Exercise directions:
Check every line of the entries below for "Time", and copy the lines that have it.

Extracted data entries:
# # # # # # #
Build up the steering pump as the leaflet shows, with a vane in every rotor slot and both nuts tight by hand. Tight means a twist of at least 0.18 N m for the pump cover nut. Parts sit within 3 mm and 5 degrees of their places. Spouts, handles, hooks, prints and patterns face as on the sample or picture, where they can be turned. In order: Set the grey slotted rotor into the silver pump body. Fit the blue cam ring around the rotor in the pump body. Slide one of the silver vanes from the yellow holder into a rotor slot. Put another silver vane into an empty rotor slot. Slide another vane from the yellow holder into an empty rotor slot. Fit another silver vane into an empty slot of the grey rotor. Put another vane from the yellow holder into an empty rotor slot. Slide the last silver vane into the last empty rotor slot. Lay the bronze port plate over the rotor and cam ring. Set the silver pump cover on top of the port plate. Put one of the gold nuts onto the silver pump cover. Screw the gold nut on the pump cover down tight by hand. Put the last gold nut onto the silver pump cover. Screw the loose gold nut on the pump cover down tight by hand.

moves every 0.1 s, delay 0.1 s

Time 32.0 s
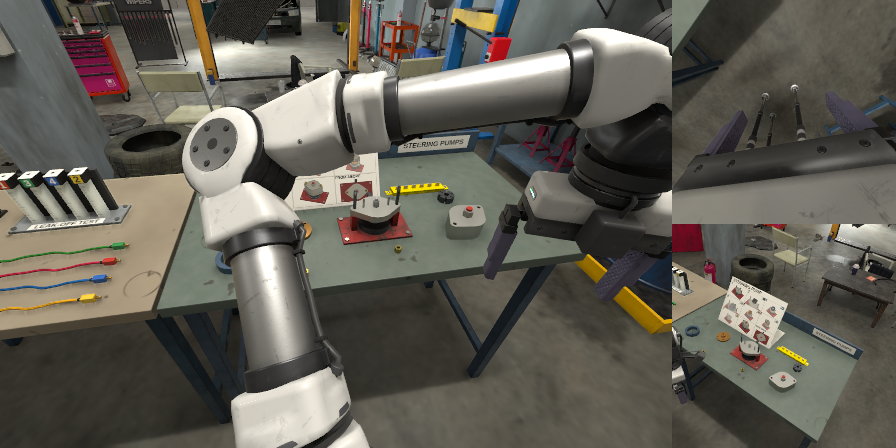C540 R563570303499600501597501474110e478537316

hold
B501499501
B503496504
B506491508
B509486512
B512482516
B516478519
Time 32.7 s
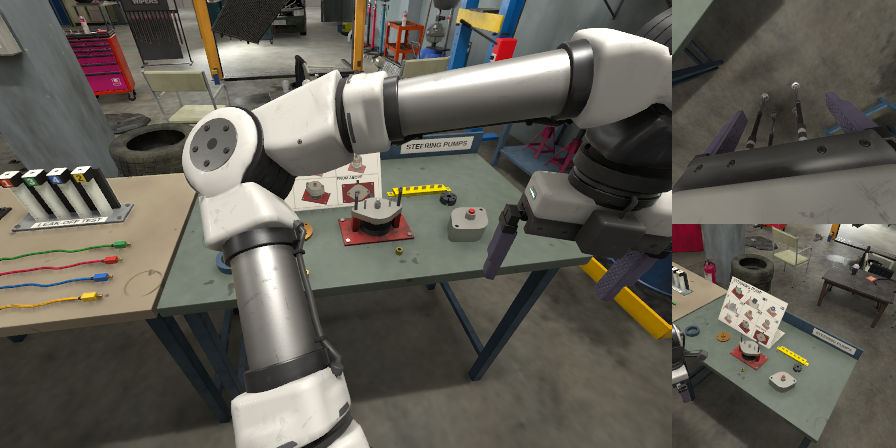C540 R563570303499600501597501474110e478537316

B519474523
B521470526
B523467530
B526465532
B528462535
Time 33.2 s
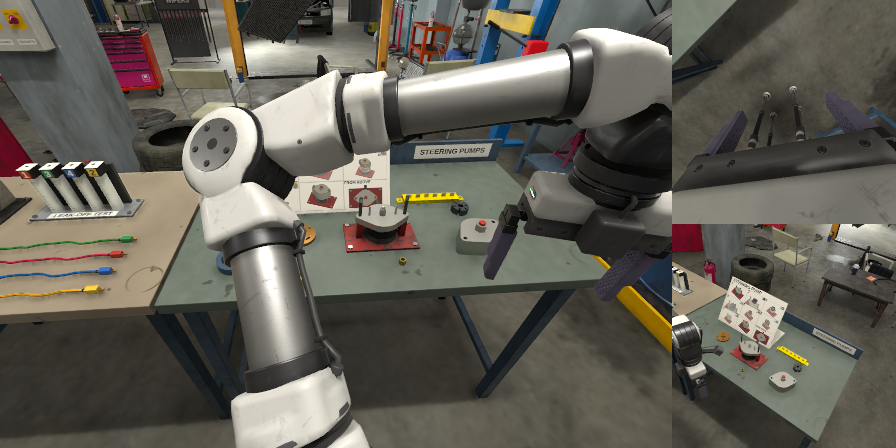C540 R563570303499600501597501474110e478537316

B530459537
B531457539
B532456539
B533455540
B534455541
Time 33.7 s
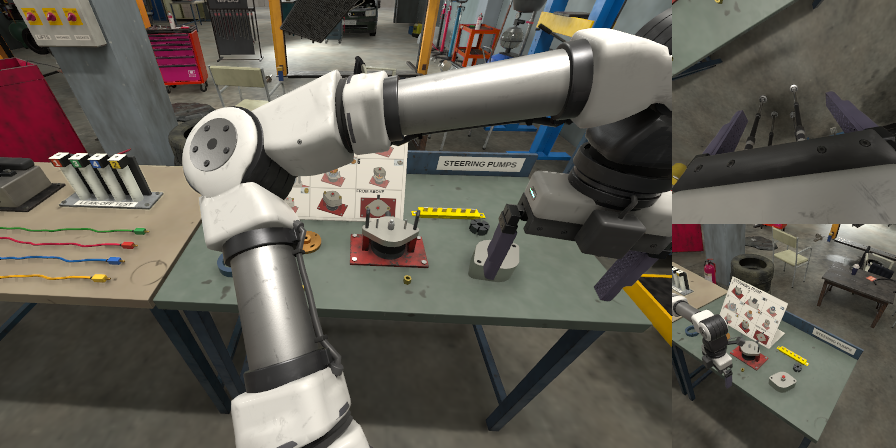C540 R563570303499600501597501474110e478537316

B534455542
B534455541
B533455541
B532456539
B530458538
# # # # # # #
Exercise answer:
Time 32.0 s
Time 32.7 s
Time 33.2 s
Time 33.7 s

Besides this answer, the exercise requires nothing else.